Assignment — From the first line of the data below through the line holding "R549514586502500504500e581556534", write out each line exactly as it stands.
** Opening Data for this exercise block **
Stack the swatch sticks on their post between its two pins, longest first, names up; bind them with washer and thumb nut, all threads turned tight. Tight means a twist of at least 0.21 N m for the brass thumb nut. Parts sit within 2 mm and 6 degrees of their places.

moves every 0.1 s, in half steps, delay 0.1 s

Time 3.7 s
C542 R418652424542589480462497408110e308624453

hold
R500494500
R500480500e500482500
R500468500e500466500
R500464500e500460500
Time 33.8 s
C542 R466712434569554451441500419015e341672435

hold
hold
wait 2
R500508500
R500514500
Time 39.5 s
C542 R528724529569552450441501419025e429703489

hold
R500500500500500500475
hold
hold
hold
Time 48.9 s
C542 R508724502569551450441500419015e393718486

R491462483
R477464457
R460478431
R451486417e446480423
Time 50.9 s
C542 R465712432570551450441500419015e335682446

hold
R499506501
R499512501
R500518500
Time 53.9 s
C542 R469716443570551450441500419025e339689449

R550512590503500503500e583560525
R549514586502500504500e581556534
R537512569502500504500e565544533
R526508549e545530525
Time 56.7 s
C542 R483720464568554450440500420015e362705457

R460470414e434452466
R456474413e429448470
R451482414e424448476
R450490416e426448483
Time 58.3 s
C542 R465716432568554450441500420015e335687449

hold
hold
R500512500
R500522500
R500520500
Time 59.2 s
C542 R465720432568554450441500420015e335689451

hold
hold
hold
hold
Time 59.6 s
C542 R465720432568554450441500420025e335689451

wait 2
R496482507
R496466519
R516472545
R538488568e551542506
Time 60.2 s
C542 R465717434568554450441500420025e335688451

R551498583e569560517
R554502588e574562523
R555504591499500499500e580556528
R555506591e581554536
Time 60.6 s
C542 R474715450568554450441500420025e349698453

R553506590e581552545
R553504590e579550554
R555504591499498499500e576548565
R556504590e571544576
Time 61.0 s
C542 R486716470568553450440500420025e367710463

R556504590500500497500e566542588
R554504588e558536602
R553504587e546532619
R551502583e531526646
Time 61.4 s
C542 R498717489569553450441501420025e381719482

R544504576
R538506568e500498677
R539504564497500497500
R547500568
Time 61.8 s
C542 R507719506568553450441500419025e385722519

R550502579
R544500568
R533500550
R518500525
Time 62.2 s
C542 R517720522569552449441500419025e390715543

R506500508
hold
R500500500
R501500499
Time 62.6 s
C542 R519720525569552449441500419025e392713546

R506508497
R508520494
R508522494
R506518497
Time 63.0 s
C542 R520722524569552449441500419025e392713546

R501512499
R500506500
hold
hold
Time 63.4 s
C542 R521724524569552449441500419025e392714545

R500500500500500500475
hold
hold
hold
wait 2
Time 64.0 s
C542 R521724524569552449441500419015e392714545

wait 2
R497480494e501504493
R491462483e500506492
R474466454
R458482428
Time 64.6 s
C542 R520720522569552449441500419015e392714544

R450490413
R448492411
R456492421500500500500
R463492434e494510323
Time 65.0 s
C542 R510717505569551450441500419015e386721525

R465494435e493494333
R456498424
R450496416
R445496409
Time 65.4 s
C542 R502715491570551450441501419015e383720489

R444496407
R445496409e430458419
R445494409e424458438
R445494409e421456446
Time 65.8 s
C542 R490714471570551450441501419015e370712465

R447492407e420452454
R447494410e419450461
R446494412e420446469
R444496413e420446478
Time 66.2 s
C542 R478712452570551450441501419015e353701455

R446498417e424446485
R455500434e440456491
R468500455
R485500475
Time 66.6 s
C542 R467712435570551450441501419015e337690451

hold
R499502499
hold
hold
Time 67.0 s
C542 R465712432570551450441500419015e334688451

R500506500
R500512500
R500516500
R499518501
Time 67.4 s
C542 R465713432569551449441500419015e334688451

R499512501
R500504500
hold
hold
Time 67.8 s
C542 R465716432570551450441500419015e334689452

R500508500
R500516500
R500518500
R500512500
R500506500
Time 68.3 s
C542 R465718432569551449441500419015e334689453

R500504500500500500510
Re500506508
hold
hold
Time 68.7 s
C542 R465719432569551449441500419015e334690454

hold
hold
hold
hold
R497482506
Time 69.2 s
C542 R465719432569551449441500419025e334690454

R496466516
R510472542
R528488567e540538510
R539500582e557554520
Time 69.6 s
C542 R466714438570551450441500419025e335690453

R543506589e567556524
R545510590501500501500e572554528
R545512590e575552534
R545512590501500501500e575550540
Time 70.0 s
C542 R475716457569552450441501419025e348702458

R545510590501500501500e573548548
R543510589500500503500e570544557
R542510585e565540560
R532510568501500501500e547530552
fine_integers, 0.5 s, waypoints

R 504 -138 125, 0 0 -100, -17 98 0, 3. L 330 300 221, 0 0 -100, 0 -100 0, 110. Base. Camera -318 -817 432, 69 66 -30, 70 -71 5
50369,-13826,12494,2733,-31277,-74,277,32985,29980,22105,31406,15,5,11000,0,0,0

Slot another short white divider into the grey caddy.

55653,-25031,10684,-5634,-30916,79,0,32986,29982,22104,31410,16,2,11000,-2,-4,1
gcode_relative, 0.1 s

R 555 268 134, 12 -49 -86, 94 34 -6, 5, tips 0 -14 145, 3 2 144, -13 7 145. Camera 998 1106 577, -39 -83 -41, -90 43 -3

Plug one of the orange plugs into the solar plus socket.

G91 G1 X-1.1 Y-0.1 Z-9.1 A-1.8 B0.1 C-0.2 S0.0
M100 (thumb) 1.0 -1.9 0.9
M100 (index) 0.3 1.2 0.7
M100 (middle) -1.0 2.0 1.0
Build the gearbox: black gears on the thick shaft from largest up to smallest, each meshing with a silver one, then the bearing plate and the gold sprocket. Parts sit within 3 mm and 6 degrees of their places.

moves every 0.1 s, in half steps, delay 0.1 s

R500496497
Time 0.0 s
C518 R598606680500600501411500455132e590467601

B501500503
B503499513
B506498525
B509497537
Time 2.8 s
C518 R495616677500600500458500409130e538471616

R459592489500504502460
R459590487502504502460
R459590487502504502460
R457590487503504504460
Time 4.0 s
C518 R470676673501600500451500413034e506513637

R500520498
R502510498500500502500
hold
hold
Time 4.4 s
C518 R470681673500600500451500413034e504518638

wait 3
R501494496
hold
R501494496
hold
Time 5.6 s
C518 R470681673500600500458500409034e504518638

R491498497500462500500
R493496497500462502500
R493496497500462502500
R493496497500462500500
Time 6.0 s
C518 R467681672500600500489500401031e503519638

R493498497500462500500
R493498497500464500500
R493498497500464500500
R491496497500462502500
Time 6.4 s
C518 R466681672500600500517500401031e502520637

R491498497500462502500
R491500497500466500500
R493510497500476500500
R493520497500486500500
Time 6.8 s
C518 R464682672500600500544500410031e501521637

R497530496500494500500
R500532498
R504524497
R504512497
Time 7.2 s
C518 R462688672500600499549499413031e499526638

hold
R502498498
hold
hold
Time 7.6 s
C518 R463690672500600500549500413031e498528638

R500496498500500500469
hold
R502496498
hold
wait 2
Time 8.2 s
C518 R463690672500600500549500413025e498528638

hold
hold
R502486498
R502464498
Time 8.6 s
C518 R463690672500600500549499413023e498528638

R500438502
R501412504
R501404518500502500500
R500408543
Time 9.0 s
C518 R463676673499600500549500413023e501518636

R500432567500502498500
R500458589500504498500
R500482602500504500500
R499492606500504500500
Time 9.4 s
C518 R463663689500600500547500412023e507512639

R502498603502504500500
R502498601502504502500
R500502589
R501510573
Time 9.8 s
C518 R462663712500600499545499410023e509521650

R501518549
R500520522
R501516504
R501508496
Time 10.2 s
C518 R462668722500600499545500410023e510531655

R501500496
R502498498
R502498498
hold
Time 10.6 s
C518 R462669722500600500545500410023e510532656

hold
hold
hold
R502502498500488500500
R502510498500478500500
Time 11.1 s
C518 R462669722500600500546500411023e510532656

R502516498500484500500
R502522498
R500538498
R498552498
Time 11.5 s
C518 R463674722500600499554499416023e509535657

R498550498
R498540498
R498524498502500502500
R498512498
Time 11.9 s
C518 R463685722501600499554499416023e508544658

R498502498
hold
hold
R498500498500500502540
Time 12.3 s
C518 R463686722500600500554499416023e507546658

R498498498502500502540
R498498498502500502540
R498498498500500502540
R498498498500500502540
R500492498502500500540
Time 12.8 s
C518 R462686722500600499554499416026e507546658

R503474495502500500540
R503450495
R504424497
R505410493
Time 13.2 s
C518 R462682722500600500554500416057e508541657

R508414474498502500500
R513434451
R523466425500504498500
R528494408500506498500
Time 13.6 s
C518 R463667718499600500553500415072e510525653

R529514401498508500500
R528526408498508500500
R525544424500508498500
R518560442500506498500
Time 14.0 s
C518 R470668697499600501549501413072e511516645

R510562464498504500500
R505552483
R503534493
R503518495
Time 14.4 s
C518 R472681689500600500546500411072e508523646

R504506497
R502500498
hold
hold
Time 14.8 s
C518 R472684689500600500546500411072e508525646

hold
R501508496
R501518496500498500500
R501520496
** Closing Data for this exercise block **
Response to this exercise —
Stack the swatch sticks on their post between its two pins, longest first, names up; bind them with washer and thumb nut, all threads turned tight. Tight means a twist of at least 0.21 N m for the brass thumb nut. Parts sit within 2 mm and 6 degrees of their places.

moves every 0.1 s, in half steps, delay 0.1 s

Time 3.7 s
C542 R418652424542589480462497408110e308624453

hold
R500494500
R500480500e500482500
R500468500e500466500
R500464500e500460500
Time 33.8 s
C542 R466712434569554451441500419015e341672435

hold
hold
wait 2
R500508500
R500514500
Time 39.5 s
C542 R528724529569552450441501419025e429703489

hold
R500500500500500500475
hold
hold
hold
Time 48.9 s
C542 R508724502569551450441500419015e393718486

R491462483
R477464457
R460478431
R451486417e446480423
Time 50.9 s
C542 R465712432570551450441500419015e335682446

hold
R499506501
R499512501
R500518500
Time 53.9 s
C542 R469716443570551450441500419025e339689449

R550512590503500503500e583560525
R549514586502500504500e581556534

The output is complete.